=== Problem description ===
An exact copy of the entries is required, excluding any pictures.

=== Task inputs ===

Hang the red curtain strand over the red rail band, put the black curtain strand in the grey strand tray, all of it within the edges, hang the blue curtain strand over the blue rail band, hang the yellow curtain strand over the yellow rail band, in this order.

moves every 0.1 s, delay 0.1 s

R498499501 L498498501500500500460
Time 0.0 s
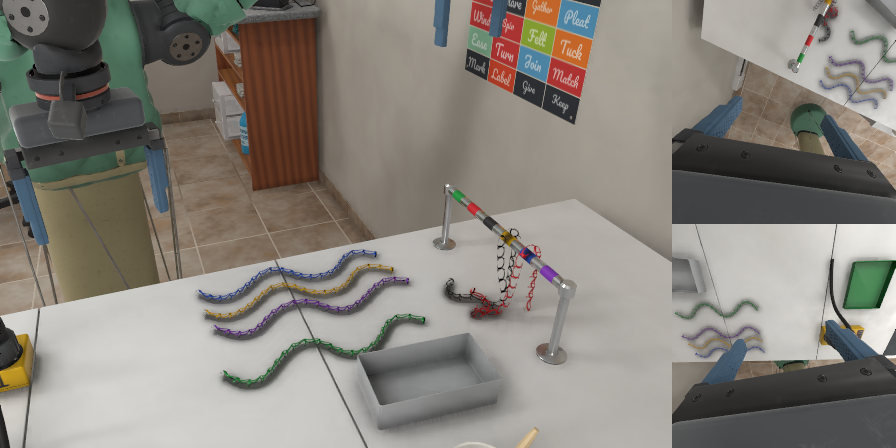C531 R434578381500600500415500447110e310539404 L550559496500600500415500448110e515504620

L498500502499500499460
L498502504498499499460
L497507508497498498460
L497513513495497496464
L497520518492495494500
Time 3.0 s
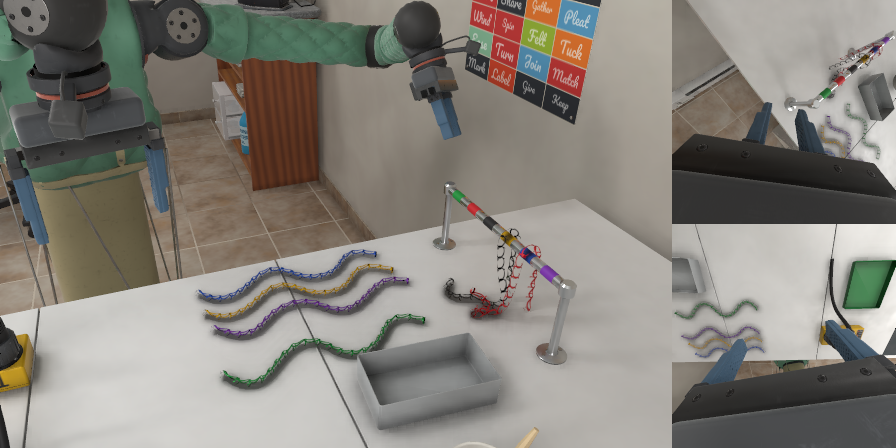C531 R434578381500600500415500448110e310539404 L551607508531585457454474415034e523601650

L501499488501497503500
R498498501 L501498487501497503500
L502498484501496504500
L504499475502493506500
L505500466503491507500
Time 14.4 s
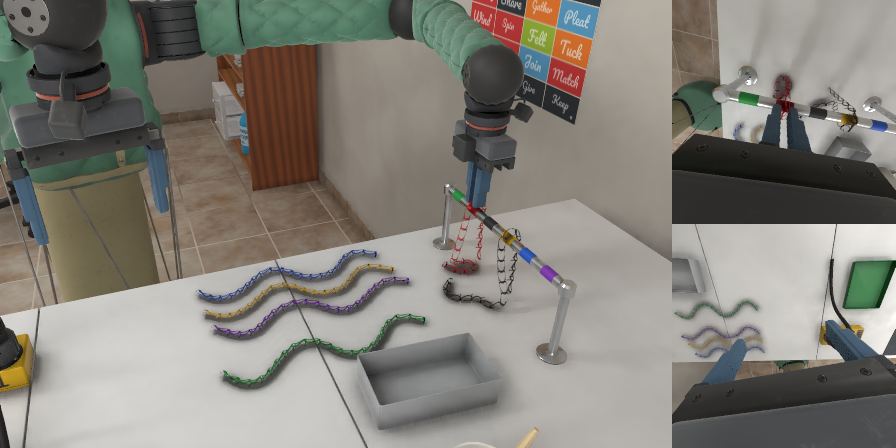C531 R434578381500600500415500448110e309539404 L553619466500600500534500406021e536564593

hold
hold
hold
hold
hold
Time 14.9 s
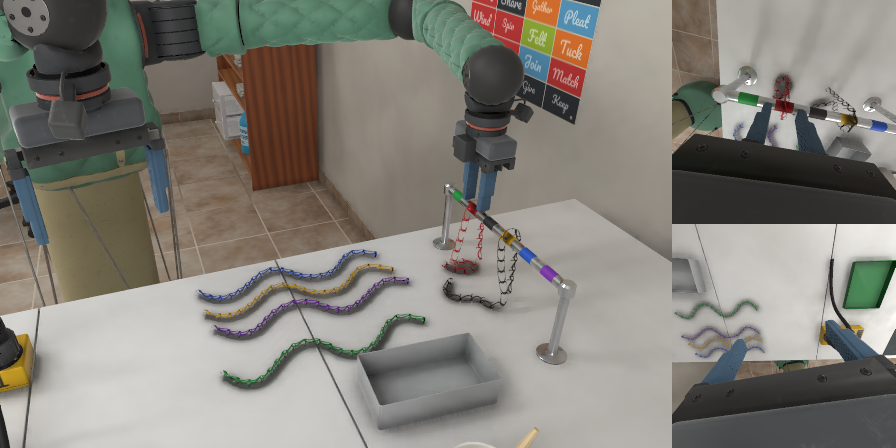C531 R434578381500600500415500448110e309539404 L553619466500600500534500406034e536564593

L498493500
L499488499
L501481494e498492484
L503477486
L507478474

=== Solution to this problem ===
Hang the red curtain strand over the red rail band, put the black curtain strand in the grey strand tray, all of it within the edges, hang the blue curtain strand over the blue rail band, hang the yellow curtain strand over the yellow rail band, in this order.

moves every 0.1 s, delay 0.1 s

R498499501 L498498501500500500460
Time 0.0 s
C531 R434578381500600500415500447110e310539404 L550559496500600500415500448110e515504620

L498500502499500499460
L498502504498499499460
L497507508497498498460
L497513513495497496464
L497520518492495494500
Time 3.0 s
C531 R434578381500600500415500448110e310539404 L551607508531585457454474415034e523601650

L501499488501497503500
R498498501 L501498487501497503500
L502498484501496504500
L504499475502493506500
L505500466503491507500
Time 14.4 s
C531 R434578381500600500415500448110e309539404 L553619466500600500534500406021e536564593

hold
hold
hold
hold
hold
Time 14.9 s
C531 R434578381500600500415500448110e309539404 L553619466500600500534500406034e536564593

L498493500
L499488499
L501481494e498492484
L503477486
L507478474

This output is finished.